The SuperBIT, a marvel of scientific engineering, embarked on its journey suspended under a helium-filled balloon as large as a sports stadium, soaring above the Earth’s atmosphere. The mission, however, faced a setback when the balloon-based telescope was damaged upon landing after completing 5.5 orbits around the globe.
Despite this, the mission’s key findings were not lost. Thanks to the University of Sydney’s innovative Data Recovery System, over 200 gigabytes of invaluable data, including a map of dark matter and spectacular space photos, were safely retrieved. Dark matter, an elusive substance with a mass six times greater than regular matter in the universe, remains one of the most intriguing subjects in astrophysics.
Dr. Ellen Sirks, from the University of Sydney’s School of Physics, spearheaded the study published in the journal Aerospace. The paper not only provides blueprints for the Data Recovery System but also narrates the mission’s journey, highlighting how, at a modest cost, essential scientific data can be secured even in worst-case scenarios.
“Our telescope got to the point where it was completely destroyed, and we lost high bandwidth communications, so not only did the Data Recovery System work; it was really quite essential to the mission’s success,” Dr Sirks says in a statement.
The recovery system, a product of five years of development, includes small computers with SD cards for data storage, a homemade satellite link akin to a “find my phone” feature, and parachutes, all encased in foam and protected by everyday materials like chicken roasting bags for waterproofing.
“This drop package is something we’ve been developing for about five years, but only now have we been able to test it in its final configuration,” says Sirks. “It’s got to the point where NASA wants to start producing these packages for other science missions as well, so this was really our final test to show that this system works.”

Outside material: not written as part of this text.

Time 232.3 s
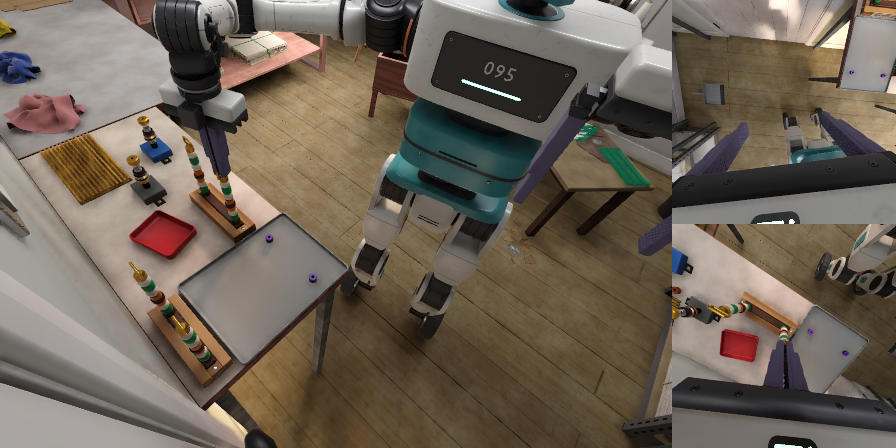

Retrieving the data packages was a mission in itself, involving the assistance of local police in Argentina’s rugged countryside. One package, humorously threatened by the presence of cougars, attracted attention due to its unconventional chicken roast bag casing.
“There were cougar tracks in the snow near it, so we thought maybe the chicken roast bag was not the best idea,” admits Dr. Sirks. “It was quite funny. But we did retrieve them quite easily.”
Typically, balloon-based missions like NASA’s rely on satellite data downloads, which necessitate line-of-sight communication for efficiency. Dr. Sirks points to the challenges in retrieving large volumes of data mid-flight, making their ground-recovery approach both novel and practical.
This success story not only underscores the resilience and ingenuity of the scientific community but also highlights the cost-effectiveness of balloon-based observations, offering space telescope quality data at a fraction of the cost. The triumph of the SuperBIT mission and its recovery system opens new avenues in space exploration and data retrieval, proving that sometimes the most unconventional methods yield the most remarkable results.
“When you’re dropping something from the sky, in our case from 33 kilometers, there’s always a chance that something goes wrong, so recovery packages are quite essential to keep your data safe,” adds Sirks.